Trans-Üretral Rezeksiyon-Mesane (TUR-M): Mesane tümörü patolojik tanı ve tedavisinde ilk ve en sık uygulanan yöntemdir. Bu yöntemde, işeme kanalı içerisinden idrar kesesine kamera ve kesme işlemini gerçekleştirmemizi sağlayan ekipmanlar bulunan aletle girilmekte böylede hem mesane içerisindeki tümörü görüntülemekte hem de tümörü keserek tedavisini sağlamaktayız.Operasyonda kullanılan aletler kullanılan enerji kaynakları ve solüsyonların değişmesi ile birlikte monopolar, bipolar plazmakinetik gibi farklı isimlerle adlandırılmaktadır. Ancak tüm bu isim farklılıklarına rağmen yapılan işlem onkolojik başarı anlamında birbirine üstünlükleri yoktur. Bu teknolojik değişikliklerin birbirine üstünlükleri operasyon süresini kısaltma, işlemi gerçekleştiren hekiminin daha az kanama kontrolü ile uğraşması, daha net bir görüntü altında işlemi tamamlaması gibi birtakım avantajları vardır. Bu açıdan saydığımız teknolojik değişiklerden en avantajlı plazmakinetik ile yapılan TUR-M işlemidir. İşlem süresi tümör büyüklüğüne, tümörün yerine, kanamaya bağlı olarak 5-10 dk dan 1-2 saate kadar sürebilmektedir. Hasta genellikle operasyondan 1 gün sonra taburcu olabilmektedir. Operasyon sonrası takılan sondada yine kesilen dokunun derinliği ve yaygınlığına göre 1 ile 7 gün arası tutulabilmektedir.
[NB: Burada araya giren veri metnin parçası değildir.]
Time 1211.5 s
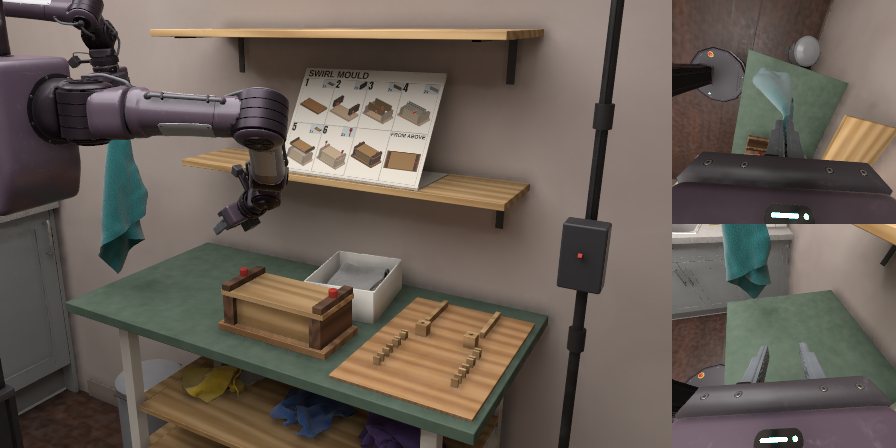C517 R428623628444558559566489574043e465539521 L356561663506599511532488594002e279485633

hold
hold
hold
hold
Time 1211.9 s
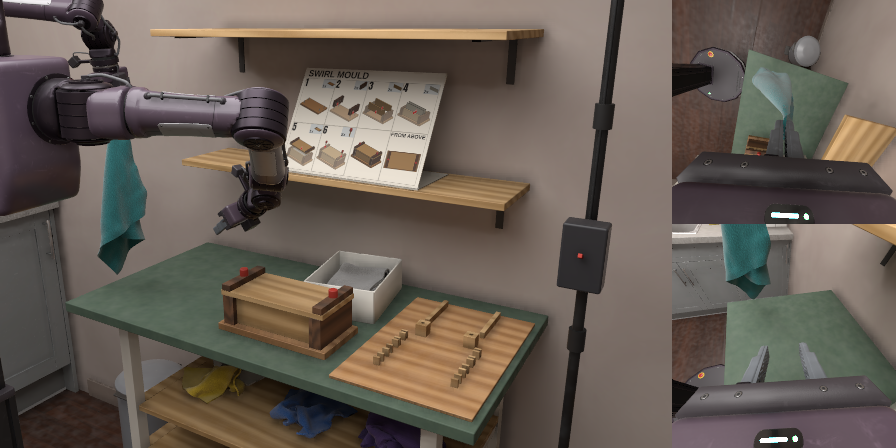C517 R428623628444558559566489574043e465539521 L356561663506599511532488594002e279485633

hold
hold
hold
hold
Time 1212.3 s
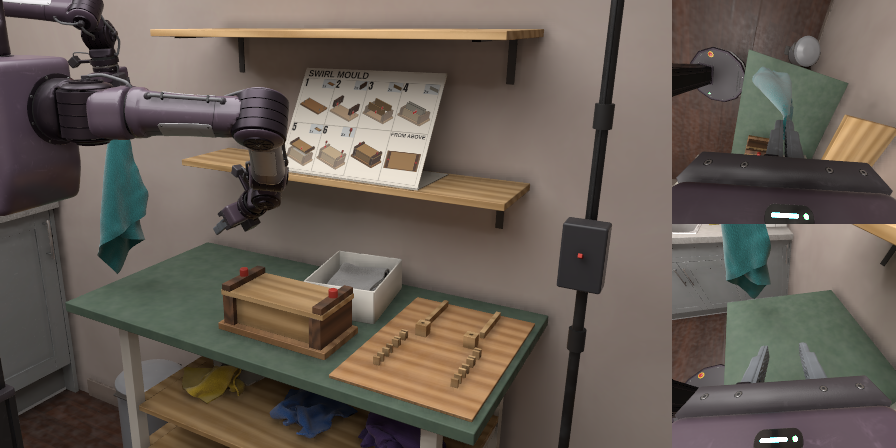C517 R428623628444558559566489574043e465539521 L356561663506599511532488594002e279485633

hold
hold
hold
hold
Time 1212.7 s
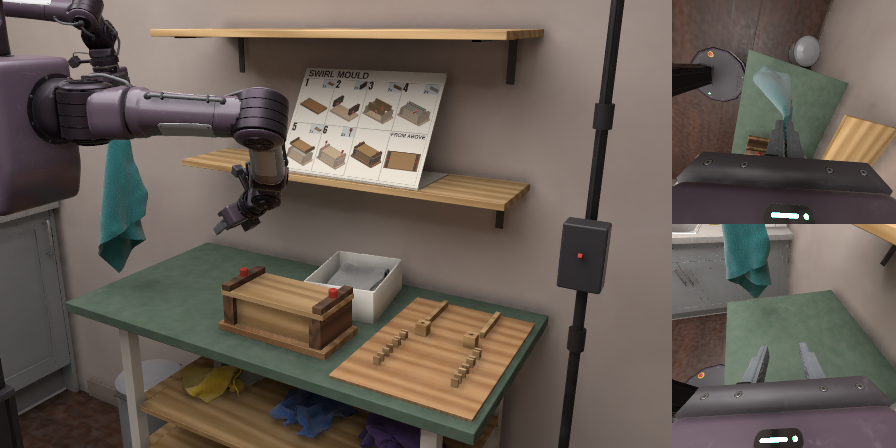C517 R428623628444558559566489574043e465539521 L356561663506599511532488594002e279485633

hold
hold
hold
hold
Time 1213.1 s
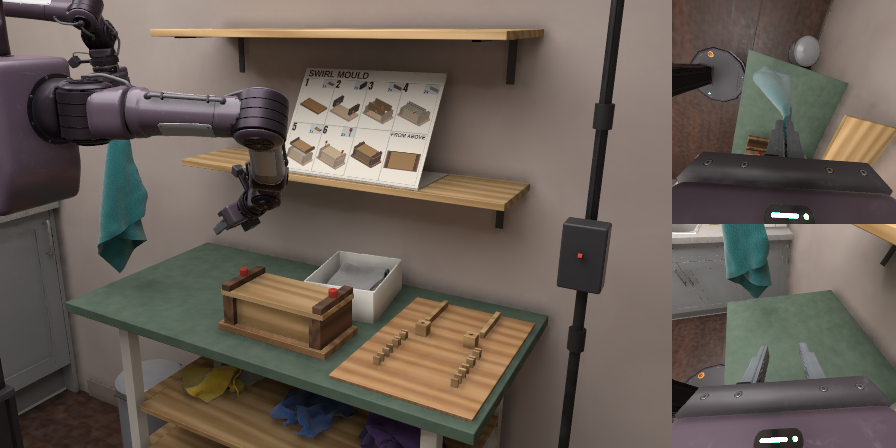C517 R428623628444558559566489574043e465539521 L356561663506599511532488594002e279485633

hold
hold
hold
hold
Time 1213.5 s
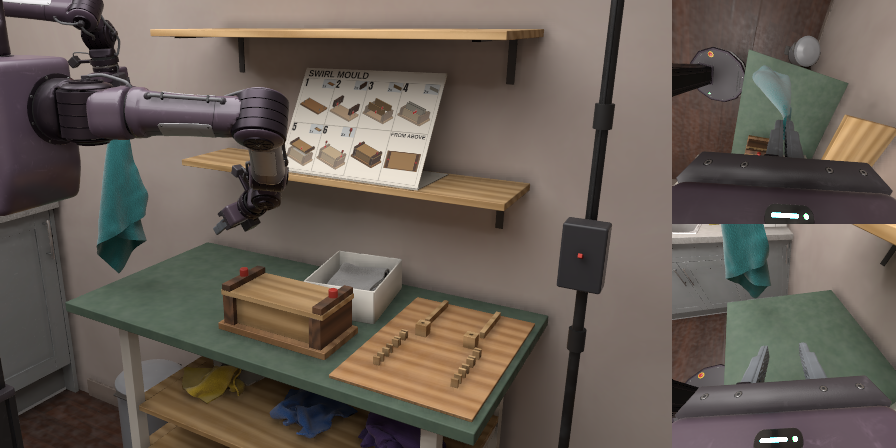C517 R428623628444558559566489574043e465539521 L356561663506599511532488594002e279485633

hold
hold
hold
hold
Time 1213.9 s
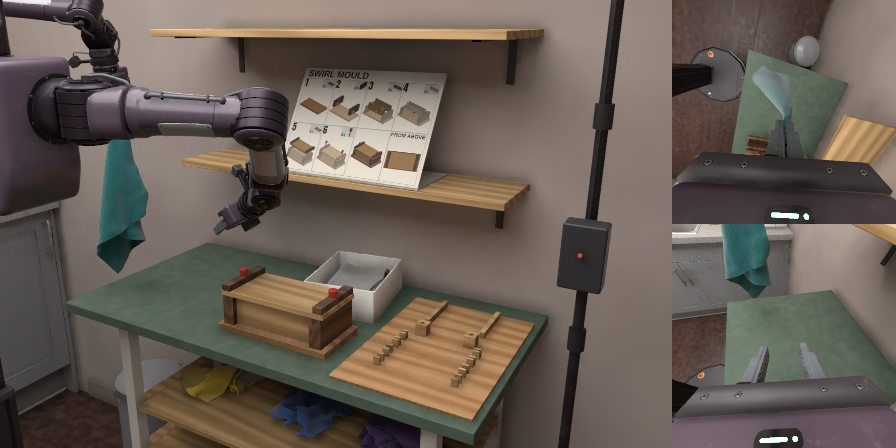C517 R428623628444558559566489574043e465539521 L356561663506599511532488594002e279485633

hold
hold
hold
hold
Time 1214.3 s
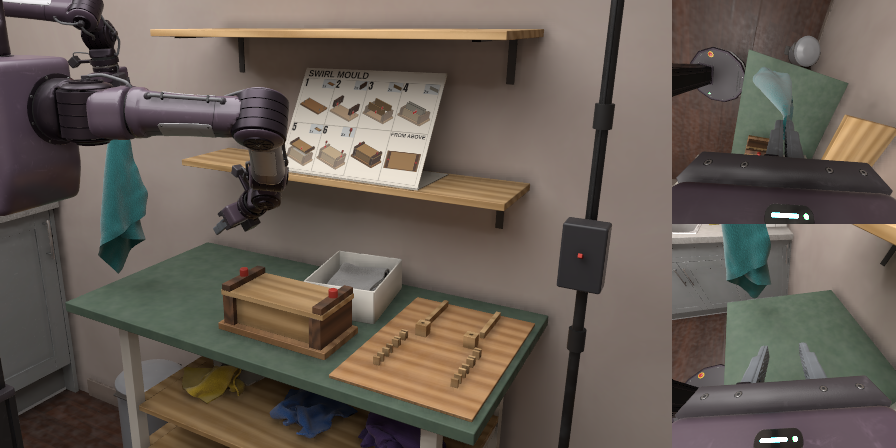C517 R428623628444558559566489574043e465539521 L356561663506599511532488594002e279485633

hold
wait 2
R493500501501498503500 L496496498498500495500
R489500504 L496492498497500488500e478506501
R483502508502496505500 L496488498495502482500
Şekil: TUR-M işlemi başlangıcında tümörün görüntüsü.
Mesane tümörünün lazer ablasyonu: Patoloji örneklemesi olmaması nedeniyle standart kullanımda yeri yoktur. Ancak kan sulandırıcının kesilmediği, çok belirgin obturator refleksi olan hastalarda tercih edilebildiği belirtilmektedir.
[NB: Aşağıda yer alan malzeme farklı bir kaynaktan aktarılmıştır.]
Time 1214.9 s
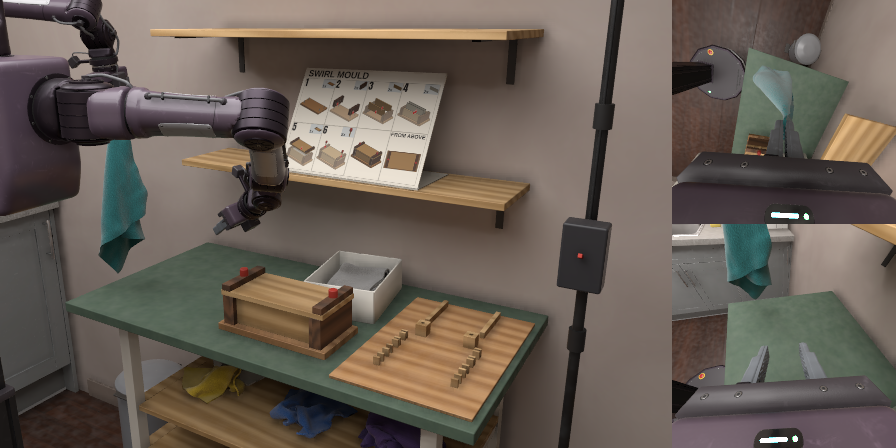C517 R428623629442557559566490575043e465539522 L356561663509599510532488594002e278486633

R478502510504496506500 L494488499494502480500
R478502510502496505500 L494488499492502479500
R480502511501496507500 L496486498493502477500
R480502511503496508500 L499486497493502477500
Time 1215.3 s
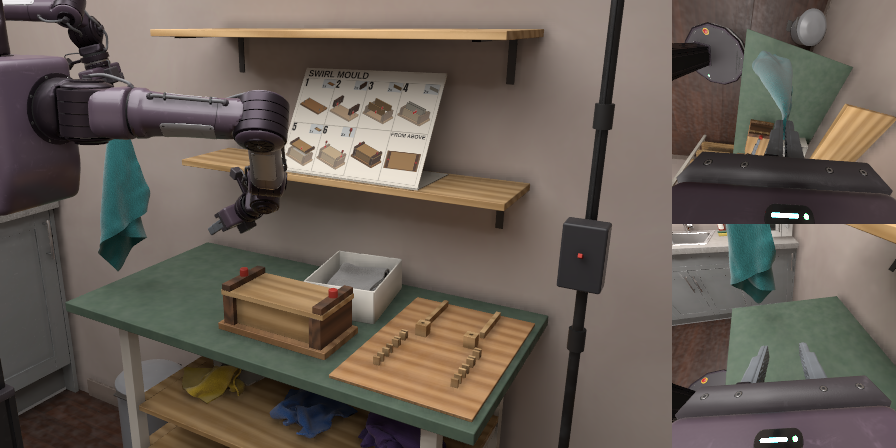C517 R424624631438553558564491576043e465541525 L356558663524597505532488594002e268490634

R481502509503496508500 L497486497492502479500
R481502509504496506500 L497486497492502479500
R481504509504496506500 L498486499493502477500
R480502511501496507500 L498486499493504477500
Mesane içi ilaç uygulamaları: Mesane tümörlerinin tekrarlamasını engellemek ve ileri evrelere geçişini engellemek için birtakım ajanlar idrar kesesine uygulanmaktadır. İdeal tedavi molekülünün tedavide etkin, toksik olmayan, tek doz uygulanabilen, düşük maliyetli, kolay temin edilebilir olması arzu edilir. Ancak tüm bu kriterleri sağlayabilen bir molekül mevcut değildir. Yinede mesane içerisine kemoterapi ve immünoterapi (BCG) uygulamaları ile yüzeyel mesane tümörlerinde hastalığın tekrarı ve/veya ilerlemesi noktasında başarılı sonuçlar elde edilebilmektedir.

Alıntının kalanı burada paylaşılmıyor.